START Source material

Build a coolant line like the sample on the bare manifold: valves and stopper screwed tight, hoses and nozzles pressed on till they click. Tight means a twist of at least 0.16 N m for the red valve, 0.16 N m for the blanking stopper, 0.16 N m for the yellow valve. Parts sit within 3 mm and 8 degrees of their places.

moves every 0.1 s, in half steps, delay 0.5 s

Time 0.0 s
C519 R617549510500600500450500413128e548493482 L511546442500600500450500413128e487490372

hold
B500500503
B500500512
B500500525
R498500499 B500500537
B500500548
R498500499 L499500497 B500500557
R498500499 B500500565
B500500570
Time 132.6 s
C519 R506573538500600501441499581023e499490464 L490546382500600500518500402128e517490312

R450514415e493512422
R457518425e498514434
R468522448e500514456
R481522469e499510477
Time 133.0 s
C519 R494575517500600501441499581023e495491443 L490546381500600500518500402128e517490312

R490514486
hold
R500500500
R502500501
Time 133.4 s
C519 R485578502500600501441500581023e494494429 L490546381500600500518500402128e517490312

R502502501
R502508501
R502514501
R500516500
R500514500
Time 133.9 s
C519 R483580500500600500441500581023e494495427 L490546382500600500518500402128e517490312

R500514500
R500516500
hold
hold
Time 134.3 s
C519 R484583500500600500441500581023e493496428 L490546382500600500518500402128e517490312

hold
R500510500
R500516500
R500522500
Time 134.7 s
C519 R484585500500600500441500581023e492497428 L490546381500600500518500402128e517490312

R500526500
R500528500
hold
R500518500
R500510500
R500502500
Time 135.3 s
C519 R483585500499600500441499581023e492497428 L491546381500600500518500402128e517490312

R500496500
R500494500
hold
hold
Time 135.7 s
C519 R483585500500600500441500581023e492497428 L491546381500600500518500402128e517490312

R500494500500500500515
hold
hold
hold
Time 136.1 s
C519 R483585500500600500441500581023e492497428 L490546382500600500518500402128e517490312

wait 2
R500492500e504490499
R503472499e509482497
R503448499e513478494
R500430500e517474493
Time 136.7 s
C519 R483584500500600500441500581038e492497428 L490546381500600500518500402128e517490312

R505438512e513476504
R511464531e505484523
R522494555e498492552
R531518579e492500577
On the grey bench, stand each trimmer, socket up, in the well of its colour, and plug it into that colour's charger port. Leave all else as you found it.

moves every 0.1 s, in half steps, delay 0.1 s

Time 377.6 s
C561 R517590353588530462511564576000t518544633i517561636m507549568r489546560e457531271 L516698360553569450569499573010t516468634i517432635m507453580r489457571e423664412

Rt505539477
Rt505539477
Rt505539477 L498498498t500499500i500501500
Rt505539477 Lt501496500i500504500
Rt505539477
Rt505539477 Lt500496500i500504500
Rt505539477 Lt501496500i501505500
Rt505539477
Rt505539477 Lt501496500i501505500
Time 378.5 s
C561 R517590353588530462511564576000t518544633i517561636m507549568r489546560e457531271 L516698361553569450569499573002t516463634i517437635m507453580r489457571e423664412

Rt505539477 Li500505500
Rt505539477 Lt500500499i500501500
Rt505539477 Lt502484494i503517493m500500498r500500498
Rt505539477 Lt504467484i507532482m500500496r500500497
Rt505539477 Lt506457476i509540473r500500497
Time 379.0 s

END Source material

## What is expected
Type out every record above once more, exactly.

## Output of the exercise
Build a coolant line like the sample on the bare manifold: valves and stopper screwed tight, hoses and nozzles pressed on till they click. Tight means a twist of at least 0.16 N m for the red valve, 0.16 N m for the blanking stopper, 0.16 N m for the yellow valve. Parts sit within 3 mm and 8 degrees of their places.

moves every 0.1 s, in half steps, delay 0.5 s

Time 0.0 s
C519 R617549510500600500450500413128e548493482 L511546442500600500450500413128e487490372

hold
B500500503
B500500512
B500500525
R498500499 B500500537
B500500548
R498500499 L499500497 B500500557
R498500499 B500500565
B500500570
Time 132.6 s
C519 R506573538500600501441499581023e499490464 L490546382500600500518500402128e517490312

R450514415e493512422
R457518425e498514434
R468522448e500514456
R481522469e499510477
Time 133.0 s
C519 R494575517500600501441499581023e495491443 L490546381500600500518500402128e517490312

R490514486
hold
R500500500
R502500501
Time 133.4 s
C519 R485578502500600501441500581023e494494429 L490546381500600500518500402128e517490312

R502502501
R502508501
R502514501
R500516500
R500514500
Time 133.9 s
C519 R483580500500600500441500581023e494495427 L490546382500600500518500402128e517490312

R500514500
R500516500
hold
hold
Time 134.3 s
C519 R484583500500600500441500581023e493496428 L490546382500600500518500402128e517490312

hold
R500510500
R500516500
R500522500
Time 134.7 s
C519 R484585500500600500441500581023e492497428 L490546381500600500518500402128e517490312

R500526500
R500528500
hold
R500518500
R500510500
R500502500
Time 135.3 s
C519 R483585500499600500441499581023e492497428 L491546381500600500518500402128e517490312

R500496500
R500494500
hold
hold
Time 135.7 s
C519 R483585500500600500441500581023e492497428 L491546381500600500518500402128e517490312

R500494500500500500515
hold
hold
hold
Time 136.1 s
C519 R483585500500600500441500581023e492497428 L490546382500600500518500402128e517490312

wait 2
R500492500e504490499
R503472499e509482497
R503448499e513478494
R500430500e517474493
Time 136.7 s
C519 R483584500500600500441500581038e492497428 L490546381500600500518500402128e517490312

R505438512e513476504
R511464531e505484523
R522494555e498492552
R531518579e492500577
On the grey bench, stand each trimmer, socket up, in the well of its colour, and plug it into that colour's charger port. Leave all else as you found it.

moves every 0.1 s, in half steps, delay 0.1 s

Time 377.6 s
C561 R517590353588530462511564576000t518544633i517561636m507549568r489546560e457531271 L516698360553569450569499573010t516468634i517432635m507453580r489457571e423664412

Rt505539477
Rt505539477
Rt505539477 L498498498t500499500i500501500
Rt505539477 Lt501496500i500504500
Rt505539477
Rt505539477 Lt500496500i500504500
Rt505539477 Lt501496500i501505500
Rt505539477
Rt505539477 Lt501496500i501505500
Time 378.5 s
C561 R517590353588530462511564576000t518544633i517561636m507549568r489546560e457531271 L516698361553569450569499573002t516463634i517437635m507453580r489457571e423664412

Rt505539477 Li500505500
Rt505539477 Lt500500499i500501500
Rt505539477 Lt502484494i503517493m500500498r500500498
Rt505539477 Lt504467484i507532482m500500496r500500497
Rt505539477 Lt506457476i509540473r500500497
Time 379.0 s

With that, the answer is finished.